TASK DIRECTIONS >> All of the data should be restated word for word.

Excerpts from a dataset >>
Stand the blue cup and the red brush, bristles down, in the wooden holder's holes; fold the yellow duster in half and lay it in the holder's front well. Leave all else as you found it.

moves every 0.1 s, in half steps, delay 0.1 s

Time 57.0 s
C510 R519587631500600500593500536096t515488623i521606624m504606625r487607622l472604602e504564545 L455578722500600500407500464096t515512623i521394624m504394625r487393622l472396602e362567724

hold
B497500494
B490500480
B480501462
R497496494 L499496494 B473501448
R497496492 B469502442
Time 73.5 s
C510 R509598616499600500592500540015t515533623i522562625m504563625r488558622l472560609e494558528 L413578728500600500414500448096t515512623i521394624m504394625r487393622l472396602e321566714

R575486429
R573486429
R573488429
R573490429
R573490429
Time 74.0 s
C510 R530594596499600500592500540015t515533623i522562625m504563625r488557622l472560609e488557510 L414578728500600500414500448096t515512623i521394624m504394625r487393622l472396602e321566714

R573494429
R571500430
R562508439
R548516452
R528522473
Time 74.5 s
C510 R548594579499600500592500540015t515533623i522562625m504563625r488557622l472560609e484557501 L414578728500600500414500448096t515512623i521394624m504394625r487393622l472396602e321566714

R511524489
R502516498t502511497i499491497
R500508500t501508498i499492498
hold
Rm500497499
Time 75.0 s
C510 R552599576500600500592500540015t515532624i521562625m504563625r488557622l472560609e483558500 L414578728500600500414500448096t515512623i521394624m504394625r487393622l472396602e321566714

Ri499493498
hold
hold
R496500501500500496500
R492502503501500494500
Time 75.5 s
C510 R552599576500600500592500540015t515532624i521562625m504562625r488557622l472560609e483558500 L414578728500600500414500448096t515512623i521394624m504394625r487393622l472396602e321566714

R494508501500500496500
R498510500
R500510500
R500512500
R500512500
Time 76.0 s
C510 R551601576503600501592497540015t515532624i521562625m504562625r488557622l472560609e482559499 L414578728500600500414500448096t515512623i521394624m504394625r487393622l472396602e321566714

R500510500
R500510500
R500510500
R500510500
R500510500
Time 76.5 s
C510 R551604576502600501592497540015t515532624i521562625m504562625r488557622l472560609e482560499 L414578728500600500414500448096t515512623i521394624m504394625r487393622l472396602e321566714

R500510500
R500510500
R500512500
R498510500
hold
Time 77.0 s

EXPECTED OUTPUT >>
Stand the blue cup and the red brush, bristles down, in the wooden holder's holes; fold the yellow duster in half and lay it in the holder's front well. Leave all else as you found it.

moves every 0.1 s, in half steps, delay 0.1 s

Time 57.0 s
C510 R519587631500600500593500536096t515488623i521606624m504606625r487607622l472604602e504564545 L455578722500600500407500464096t515512623i521394624m504394625r487393622l472396602e362567724

hold
B497500494
B490500480
B480501462
R497496494 L499496494 B473501448
R497496492 B469502442
Time 73.5 s
C510 R509598616499600500592500540015t515533623i522562625m504563625r488558622l472560609e494558528 L413578728500600500414500448096t515512623i521394624m504394625r487393622l472396602e321566714

R575486429
R573486429
R573488429
R573490429
R573490429
Time 74.0 s
C510 R530594596499600500592500540015t515533623i522562625m504563625r488557622l472560609e488557510 L414578728500600500414500448096t515512623i521394624m504394625r487393622l472396602e321566714

R573494429
R571500430
R562508439
R548516452
R528522473
Time 74.5 s
C510 R548594579499600500592500540015t515533623i522562625m504563625r488557622l472560609e484557501 L414578728500600500414500448096t515512623i521394624m504394625r487393622l472396602e321566714

R511524489
R502516498t502511497i499491497
R500508500t501508498i499492498
hold
Rm500497499
Time 75.0 s
C510 R552599576500600500592500540015t515532624i521562625m504563625r488557622l472560609e483558500 L414578728500600500414500448096t515512623i521394624m504394625r487393622l472396602e321566714

Ri499493498
hold
hold
R496500501500500496500
R492502503501500494500
Time 75.5 s
C510 R552599576500600500592500540015t515532624i521562625m504562625r488557622l472560609e483558500 L414578728500600500414500448096t515512623i521394624m504394625r487393622l472396602e321566714

R494508501500500496500
R498510500
R500510500
R500512500
R500512500
Time 76.0 s
C510 R551601576503600501592497540015t515532624i521562625m504562625r488557622l472560609e482559499 L414578728500600500414500448096t515512623i521394624m504394625r487393622l472396602e321566714

R500510500
R500510500
R500510500
R500510500
R500510500
Time 76.5 s
C510 R551604576502600501592497540015t515532624i521562625m504562625r488557622l472560609e482560499 L414578728500600500414500448096t515512623i521394624m504394625r487393622l472396602e321566714

R500510500
R500510500
R500512500
R498510500
hold
Time 77.0 s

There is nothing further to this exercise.